– Опиши мне своё первое детское воспоминание.
Обычно через подобную доверительную просьбу я и открываю шкатулку разума своего собеседника, для меня её вид напоминает внутреннюю часть пианино – пространство с натянутыми струнами, где покоятся цепи наших нейронных передач – узкие тропы, обжитые дороги и широкие автострады, проложенные непрерывными мыслительными процессами.
Аня хмыкнула.
– Ну, чего тут вспоминать… я разрисовываю фломастером обои в коридоре нашей квартиры на Фрунзенской набережной, у меня такое радостное возбуждение, я жду маму с папой, чтобы показать им свою работу и не понимаю, почему они в ужасе, неужели им не понравилось?!
– Отлично, – теперь я понял, что уже «прихватил» её, – А теперь – самое стыдное из последних.
– А это тебе зачем? – насторожилась Аня.
– Ты ведь должна знать, что именно я умею.
Конечно, существуют такие вещи, о которых и самому себе напоминать страшно. Они медленно парят среди наших мыслительных терзаний, погружаясь в глубину памяти, но не лежат там, как на дне колодца, а запираются в дальние выдвижные ящики, психологи называют это вытеснением. Поэтому, чтобы не казаться человеком, который склонился над тобой и выпытывает, я старался не смотреть ей в глаза.
Как правило, это успокаивает собеседника, а мне даёт возможность проскользнуть по его струнам, вот и сейчас, определив по звуку самую гулкую – ту, что занимает мыслительный процесс именно сейчас, я прихватил её и стал медленно, осторожно подтягивать или «настраивать», ожидая, как она запоёт.

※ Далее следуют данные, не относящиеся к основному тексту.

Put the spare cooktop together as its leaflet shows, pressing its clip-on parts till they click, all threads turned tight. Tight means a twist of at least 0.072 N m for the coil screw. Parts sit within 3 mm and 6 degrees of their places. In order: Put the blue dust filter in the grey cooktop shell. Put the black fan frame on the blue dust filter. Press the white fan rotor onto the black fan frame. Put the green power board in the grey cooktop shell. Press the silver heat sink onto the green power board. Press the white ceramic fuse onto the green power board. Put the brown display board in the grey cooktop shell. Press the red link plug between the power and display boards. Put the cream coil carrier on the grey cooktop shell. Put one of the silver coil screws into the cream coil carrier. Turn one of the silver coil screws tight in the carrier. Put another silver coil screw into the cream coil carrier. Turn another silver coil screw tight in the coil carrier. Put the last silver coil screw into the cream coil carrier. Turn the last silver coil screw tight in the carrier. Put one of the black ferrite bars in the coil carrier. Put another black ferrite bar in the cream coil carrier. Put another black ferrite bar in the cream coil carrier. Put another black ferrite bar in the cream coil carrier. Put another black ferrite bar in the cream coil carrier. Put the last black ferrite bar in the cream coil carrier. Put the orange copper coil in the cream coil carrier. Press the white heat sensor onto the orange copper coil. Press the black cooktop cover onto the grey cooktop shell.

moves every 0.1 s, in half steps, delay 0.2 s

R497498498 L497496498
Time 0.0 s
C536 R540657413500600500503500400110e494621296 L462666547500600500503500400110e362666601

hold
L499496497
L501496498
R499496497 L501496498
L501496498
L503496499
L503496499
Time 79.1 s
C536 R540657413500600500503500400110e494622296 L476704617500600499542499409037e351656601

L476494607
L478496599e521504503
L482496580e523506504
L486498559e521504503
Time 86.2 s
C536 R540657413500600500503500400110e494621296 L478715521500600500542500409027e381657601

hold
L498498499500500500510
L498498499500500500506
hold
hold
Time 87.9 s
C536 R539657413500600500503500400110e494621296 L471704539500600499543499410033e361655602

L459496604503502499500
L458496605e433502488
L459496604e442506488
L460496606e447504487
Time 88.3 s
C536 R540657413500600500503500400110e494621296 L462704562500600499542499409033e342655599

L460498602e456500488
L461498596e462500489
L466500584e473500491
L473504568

– Я его обманула, – начала Аня после недолгой паузы, – А он считает, что предала. Нас взяли вместе на один проект, сильно ожидаемый, из-за него мы отказались от другой работы, более постоянной, но скучной, только потом его – ещё на стадии предпродакшна – заменили новым режиссёром – они не смогли там с главным продюсером договориться, а я не ушла вместе с ним, а осталась, потому что для меня это тоже было очень важно. Тогда он обиделся и уехал сюда, написал мне, что хочет расслабиться и поплавать. А новый режиссёр набрал свою команду и меня перед самым началом съёмок слили из постановки, так же подло, как и его… И, конечно, да – я жалею, что с ним не ушла, тогда бы он сюда не уехал, но вот теперь и я здесь, а его нет!
Я отпустил струну, чтобы она успокоилась. Аня сразу же закурила, взяла со стола бутылку, и лишь заметив, что та опустела, перевела взгляд на меня. В нём читалось удивление и – совсем в глубине – небольшой момент ужаса.